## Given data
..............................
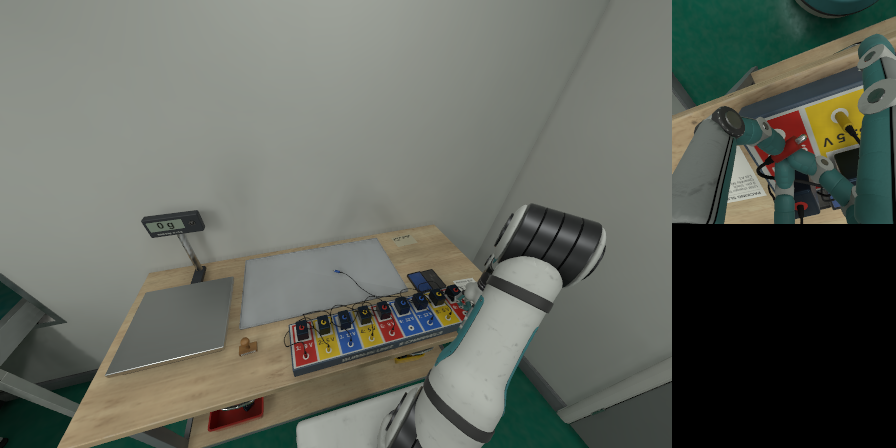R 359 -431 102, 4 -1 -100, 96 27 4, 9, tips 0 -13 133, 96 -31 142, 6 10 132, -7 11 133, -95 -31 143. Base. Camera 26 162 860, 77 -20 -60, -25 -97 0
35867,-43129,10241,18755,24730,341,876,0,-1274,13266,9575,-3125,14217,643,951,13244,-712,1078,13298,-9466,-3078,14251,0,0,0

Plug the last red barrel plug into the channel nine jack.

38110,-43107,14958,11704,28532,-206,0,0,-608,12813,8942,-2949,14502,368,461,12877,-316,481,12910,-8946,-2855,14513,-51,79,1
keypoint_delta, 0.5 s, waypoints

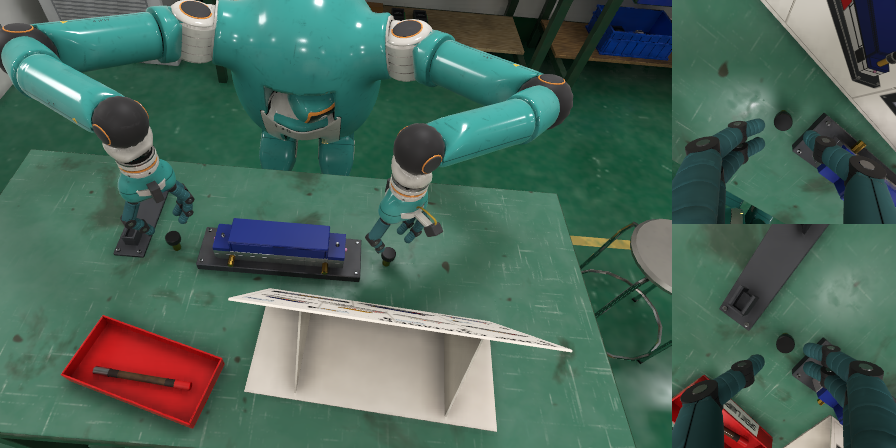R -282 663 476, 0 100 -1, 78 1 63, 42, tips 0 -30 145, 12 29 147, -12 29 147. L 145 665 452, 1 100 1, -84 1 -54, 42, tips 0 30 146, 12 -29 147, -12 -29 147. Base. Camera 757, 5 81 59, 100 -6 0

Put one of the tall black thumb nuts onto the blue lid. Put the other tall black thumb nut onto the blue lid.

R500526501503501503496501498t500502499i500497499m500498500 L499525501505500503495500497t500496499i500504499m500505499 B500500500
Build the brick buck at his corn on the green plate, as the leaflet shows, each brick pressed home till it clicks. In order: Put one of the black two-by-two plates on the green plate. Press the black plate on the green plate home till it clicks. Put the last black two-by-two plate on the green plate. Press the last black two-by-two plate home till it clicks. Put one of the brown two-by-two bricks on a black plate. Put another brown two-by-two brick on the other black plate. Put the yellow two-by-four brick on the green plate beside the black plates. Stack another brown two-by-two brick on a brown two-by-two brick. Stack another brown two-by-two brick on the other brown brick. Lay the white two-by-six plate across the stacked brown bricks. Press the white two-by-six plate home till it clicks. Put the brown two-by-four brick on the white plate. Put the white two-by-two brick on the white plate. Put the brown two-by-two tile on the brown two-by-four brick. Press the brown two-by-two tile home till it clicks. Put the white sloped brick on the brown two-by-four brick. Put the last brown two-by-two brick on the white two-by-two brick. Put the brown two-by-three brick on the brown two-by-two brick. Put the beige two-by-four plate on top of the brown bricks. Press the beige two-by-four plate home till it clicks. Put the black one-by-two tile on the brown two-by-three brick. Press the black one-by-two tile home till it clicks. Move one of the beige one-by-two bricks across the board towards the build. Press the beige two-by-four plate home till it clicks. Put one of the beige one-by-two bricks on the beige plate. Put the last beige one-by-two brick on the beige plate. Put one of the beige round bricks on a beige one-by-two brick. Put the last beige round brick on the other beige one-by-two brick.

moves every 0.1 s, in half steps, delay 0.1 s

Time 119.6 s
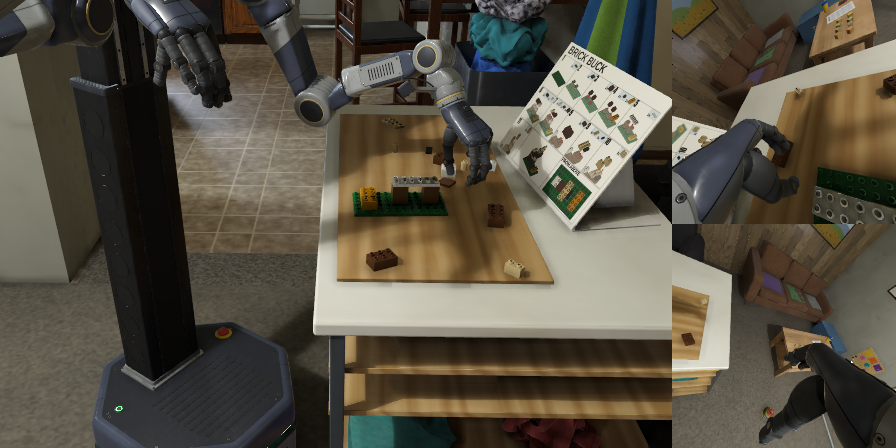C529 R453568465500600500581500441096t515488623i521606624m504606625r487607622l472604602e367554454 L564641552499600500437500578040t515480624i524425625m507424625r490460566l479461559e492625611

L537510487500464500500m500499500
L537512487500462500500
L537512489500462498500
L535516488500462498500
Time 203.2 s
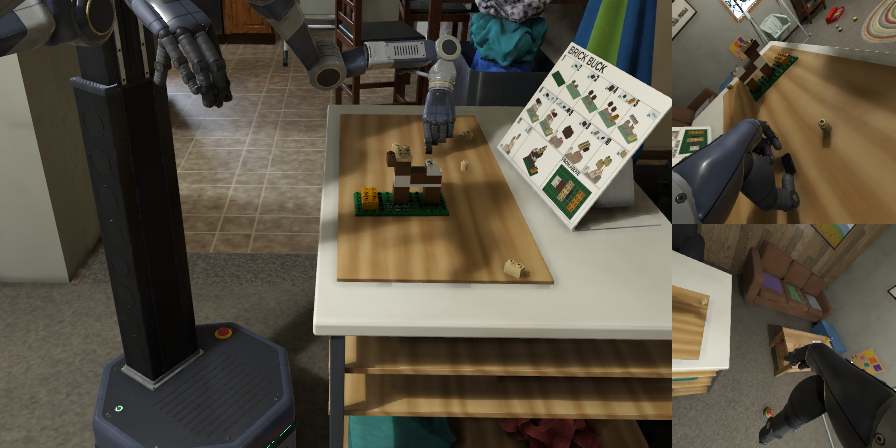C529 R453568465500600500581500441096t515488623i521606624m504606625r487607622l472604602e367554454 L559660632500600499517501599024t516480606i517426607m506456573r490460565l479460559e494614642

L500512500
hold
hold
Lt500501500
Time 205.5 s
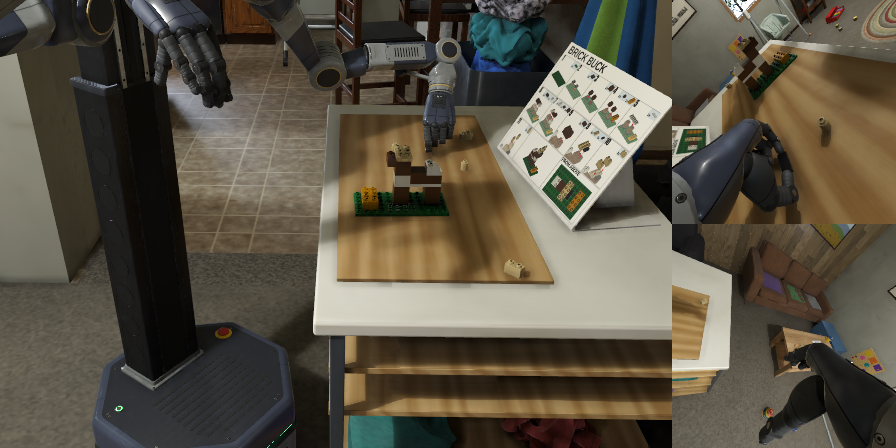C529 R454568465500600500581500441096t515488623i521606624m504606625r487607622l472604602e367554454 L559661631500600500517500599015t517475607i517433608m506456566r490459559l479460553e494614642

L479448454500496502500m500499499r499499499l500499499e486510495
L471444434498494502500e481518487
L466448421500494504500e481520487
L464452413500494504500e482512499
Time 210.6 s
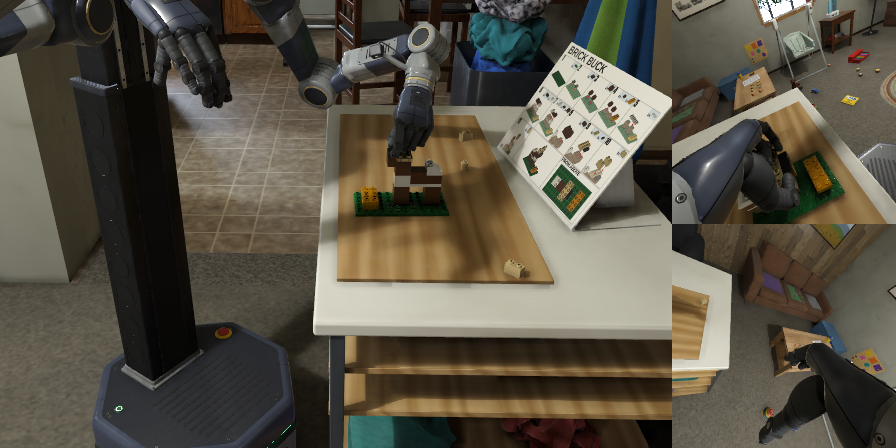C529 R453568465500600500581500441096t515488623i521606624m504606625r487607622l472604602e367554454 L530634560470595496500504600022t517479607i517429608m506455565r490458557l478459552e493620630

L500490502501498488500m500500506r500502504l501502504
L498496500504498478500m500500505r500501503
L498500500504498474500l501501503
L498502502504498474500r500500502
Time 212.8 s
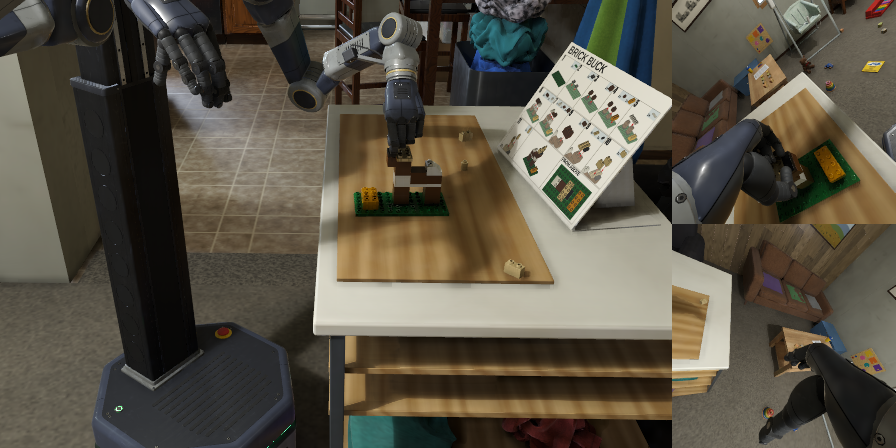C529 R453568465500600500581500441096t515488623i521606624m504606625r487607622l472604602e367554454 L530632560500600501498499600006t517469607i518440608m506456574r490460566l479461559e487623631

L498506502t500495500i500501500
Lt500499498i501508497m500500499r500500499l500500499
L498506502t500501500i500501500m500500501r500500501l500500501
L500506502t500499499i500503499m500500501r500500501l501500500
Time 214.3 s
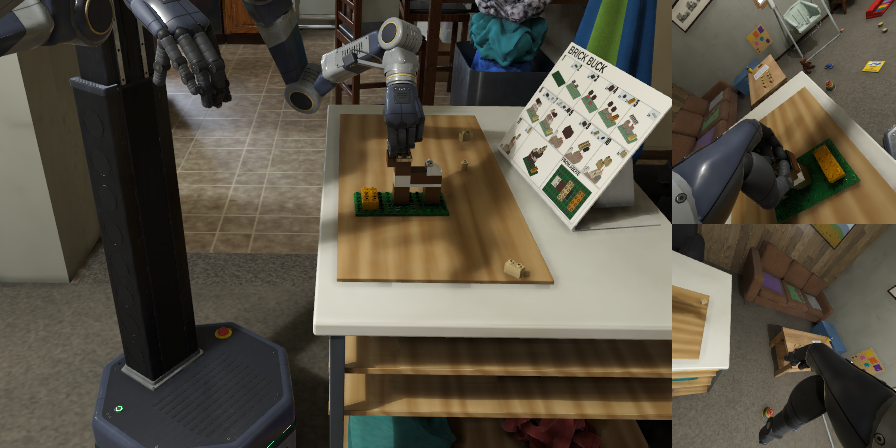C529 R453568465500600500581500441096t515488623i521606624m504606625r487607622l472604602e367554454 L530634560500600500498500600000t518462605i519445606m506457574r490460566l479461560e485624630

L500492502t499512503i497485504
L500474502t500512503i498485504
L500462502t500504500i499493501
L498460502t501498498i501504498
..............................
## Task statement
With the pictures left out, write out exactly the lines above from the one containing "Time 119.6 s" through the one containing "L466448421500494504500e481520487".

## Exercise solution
Time 119.6 s
C529 R453568465500600500581500441096t515488623i521606624m504606625r487607622l472604602e367554454 L564641552499600500437500578040t515480624i524425625m507424625r490460566l479461559e492625611

L537510487500464500500m500499500
L537512487500462500500
L537512489500462498500
L535516488500462498500
Time 203.2 s
C529 R453568465500600500581500441096t515488623i521606624m504606625r487607622l472604602e367554454 L559660632500600499517501599024t516480606i517426607m506456573r490460565l479460559e494614642

L500512500
hold
hold
Lt500501500
Time 205.5 s
C529 R454568465500600500581500441096t515488623i521606624m504606625r487607622l472604602e367554454 L559661631500600500517500599015t517475607i517433608m506456566r490459559l479460553e494614642

L479448454500496502500m500499499r499499499l500499499e486510495
L471444434498494502500e481518487
L466448421500494504500e481520487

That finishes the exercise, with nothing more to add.